There’s an interesting report in the Washington Post about the traffic to Donald Trump’s new blog. The key interesting upshot is that there’s doesn’t appear to be any traffic.
The key question is why. Trump remains the dominant figure in the Republican Party. Most GOP voters falsely think the election was stolen from him; most would re-nominate him for the presidency if they could; he remains the likeliest GOP nominee in 2024; and a not insignificant number of conspiracy-minded Republicans still believe he is the president. Once a dominant presence on social media who sucked up all the oxygen in the room and the literal Commander-in-Chief of the United States, now he can barely get anyone to pay attention to his words.
Donald Trump remains powerful as a symbol in the Republican Party–the personification of an angry, desperate scream against cultural modernity. But Donald Trump the actual person is posting into the wind, barely making a mark even on the conservative base. Trump himself has said repeatedly that the media wouldn’t be able to live without him, but it turns out that both the media at large and even the conservative infotainment complex can ignore him with ease–even as neither can escape the shadow of what he represents and the forces he has helped to unleash. This is more than a little odd.
I think the explanation is that Donald Trump is less a leader than a professional social media troll. Leaders demand attention wherever they go because their relevance depends on their ability to generate momentum for change, and to organize people around it. Donald Trump’s day-to-day personal relevance seems to have depended almost entirely on his Twitter account. Without it, he can barely make a splash in the churn of day’s events. His shadow and the threat of his presence still looms large over the Republican Party as a whole and informs its direction and decisions, but he is personally unable to drive the news cycle like he used to.
The way Trump used social media was both destructive and innovative–paving the way for an entire generation of politicians who have discovered trolling as a more effective praxis than governing. Trump’s power to drive the narrative depended not on the power of his own statements, but from the way his statements affected elite conversations on social media. His singular talents were a gut-level understanding of how to manipulate the conversation, and an utter shamelessness in saying whatever it took to get attention and create the conversation he wanted.
This is the art of the troll: to disrupt, to insult, to throw their opponents off balance, to redirect the conversation and make it about them and their provocations.

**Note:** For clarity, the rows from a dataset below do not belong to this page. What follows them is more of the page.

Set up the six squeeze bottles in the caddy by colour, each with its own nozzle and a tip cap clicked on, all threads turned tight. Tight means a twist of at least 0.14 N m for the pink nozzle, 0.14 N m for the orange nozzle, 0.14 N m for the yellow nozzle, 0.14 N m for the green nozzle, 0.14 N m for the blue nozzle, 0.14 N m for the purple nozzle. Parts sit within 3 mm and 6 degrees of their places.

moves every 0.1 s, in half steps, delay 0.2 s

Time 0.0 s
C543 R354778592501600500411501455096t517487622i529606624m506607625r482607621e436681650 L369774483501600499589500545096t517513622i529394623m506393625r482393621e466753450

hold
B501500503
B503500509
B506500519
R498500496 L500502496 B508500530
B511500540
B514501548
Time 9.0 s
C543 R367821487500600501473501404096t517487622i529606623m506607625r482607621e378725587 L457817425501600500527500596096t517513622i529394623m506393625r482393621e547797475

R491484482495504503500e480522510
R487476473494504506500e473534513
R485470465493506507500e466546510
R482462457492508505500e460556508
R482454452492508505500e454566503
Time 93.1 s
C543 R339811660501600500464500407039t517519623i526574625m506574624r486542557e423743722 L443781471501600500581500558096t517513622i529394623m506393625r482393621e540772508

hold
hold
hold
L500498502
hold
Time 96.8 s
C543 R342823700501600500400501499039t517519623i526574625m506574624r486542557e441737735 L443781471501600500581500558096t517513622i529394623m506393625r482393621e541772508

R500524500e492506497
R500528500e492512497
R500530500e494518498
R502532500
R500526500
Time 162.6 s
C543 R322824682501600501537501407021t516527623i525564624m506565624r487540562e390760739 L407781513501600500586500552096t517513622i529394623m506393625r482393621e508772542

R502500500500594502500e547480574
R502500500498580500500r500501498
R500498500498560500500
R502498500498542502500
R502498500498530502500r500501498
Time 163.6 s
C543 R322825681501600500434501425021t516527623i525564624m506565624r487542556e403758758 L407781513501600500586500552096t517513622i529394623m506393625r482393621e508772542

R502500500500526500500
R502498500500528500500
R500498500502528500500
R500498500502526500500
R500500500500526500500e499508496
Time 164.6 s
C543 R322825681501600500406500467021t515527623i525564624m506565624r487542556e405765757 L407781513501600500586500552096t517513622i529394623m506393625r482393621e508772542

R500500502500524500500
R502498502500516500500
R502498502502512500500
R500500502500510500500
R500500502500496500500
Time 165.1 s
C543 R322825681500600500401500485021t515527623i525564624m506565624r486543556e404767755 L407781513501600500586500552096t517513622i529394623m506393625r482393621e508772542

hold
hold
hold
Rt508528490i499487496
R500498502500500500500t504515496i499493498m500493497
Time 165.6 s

And in an era in which conservatives feel white-hot rage against modern culture, nothing has become more important or endorphin-inducing than “owning the libs.” Trolling respectable society with outright lies as well as racist, sexist and generally sociopathic transgressions has become a badge of honor for the conservative movement, the modus operandi of their politics.
But it’s a lot harder to do that when you’ve been deplatformed. It turns out that in the social media era, if you don’t actually have a Twitter or Facebook account, it may be more difficult than anticipated to affect the conversation using an individual blog. A leader could write articles or books, give powerful speeches, organize movements and be impossible to ignore. But the power of a troll shrivels without access to the conversation they seek to disrupt.
Other Republican politicians have tried to ape Trump’s style, and are attempting to become the new leader in trolling the libs. But none have Trump’s particular talent for it. The problem for Trump is that his talents don’t extend beyond trolling. He has become, ironically, extremely easy to ignore.